Ben Arfa est "un joueur de match"

En début de saison, HBA avait pourtant la confiance d'Emery qui lui reprochait "seulement" quelques kilos superflus. Mais rien de plus. Titulaire lors du Trophée des Champions, puis lors de la 1re journée, il était entré en jeu lors des 2e et 3e journées, avant d'être de nouveau dans le onze de départ contre Saint-Etienne. Ben Arfa n'avait pas été le plus mauvais sur le terrain, mais depuis, il a totalement disparu des radars.

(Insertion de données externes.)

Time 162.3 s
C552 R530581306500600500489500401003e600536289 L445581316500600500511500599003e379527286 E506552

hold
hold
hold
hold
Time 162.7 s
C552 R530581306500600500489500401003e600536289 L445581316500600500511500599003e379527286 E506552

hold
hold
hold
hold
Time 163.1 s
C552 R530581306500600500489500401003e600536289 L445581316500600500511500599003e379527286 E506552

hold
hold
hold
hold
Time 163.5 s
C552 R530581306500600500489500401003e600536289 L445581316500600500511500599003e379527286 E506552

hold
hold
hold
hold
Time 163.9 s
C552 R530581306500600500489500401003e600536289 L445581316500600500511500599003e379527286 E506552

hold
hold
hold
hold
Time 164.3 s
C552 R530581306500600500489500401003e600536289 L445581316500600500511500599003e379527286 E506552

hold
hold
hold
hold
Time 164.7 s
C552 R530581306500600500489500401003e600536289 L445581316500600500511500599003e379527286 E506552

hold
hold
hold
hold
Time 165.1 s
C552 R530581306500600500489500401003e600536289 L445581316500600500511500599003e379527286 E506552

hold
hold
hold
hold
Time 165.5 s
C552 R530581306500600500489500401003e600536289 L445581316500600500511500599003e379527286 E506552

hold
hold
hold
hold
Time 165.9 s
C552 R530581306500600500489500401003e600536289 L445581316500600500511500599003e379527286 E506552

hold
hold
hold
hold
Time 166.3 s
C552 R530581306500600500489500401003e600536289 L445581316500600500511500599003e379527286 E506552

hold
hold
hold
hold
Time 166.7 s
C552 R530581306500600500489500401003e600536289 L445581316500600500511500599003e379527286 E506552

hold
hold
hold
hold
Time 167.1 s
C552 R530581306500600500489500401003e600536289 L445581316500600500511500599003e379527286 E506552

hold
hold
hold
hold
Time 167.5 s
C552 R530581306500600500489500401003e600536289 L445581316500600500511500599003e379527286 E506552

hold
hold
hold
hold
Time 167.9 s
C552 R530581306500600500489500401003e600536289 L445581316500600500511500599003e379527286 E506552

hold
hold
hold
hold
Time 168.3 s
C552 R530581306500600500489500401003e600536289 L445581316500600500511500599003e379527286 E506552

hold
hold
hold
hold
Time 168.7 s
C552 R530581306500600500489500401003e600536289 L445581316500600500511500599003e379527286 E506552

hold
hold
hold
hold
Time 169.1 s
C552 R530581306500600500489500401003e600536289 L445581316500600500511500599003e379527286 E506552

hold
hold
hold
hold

L'attaquant parisien Hatem Ben Arfa suit le match PSG-Arsenal depuis les tribunes du Parc des Princes, le 13 septembre 2016

L'attaquant parisien Hatem Ben Arfa suit le match PSG-Arsenal depuis les tribunes du Parc des Princes, le 13 septembre 2016.

© / afp.com/FRANCK FIFE

L'ancien coach de Séville, qui a remporté trois fois de suite l'Europa League, accorde beaucoup d'importance au travail effectué à l'entraînement et c'est sur cette base qu'il sélectionne ceux qui joueront. Or, Ben Arfa est "un joueur de match" qu'on "voit moins" à l'entraînement, selon son coéquipier belge Thomas Meunier.

Tête de Turc?

En d'autres temps, le joueur aurait pris la mouche immédiatement. Il y a quelques années, il avait retourné le bureau de Jean-Claude Dassier, alors président de l'OM, pour moins que ça. Mais là, pas un mot, pas une réaction. Ben Arfa attend, même si son entourage fait état d'un début d'agacement. Le joueur ne se sentirait pas aimé et commencerait à ne plus supporter ce statut de tête de Turc puisqu'il est parfois montré du doigt devant ses coéquipiers. Il sait aussi qu'il n'est pas le choix de recrutement de l'entraîneur actuel mais du président Al-Khelaïfi. Pour l'instant, celui-ci se range derrière l'avis du coach et fait mine de temporiser. Pour lui trouver une porte de sortie au mercato?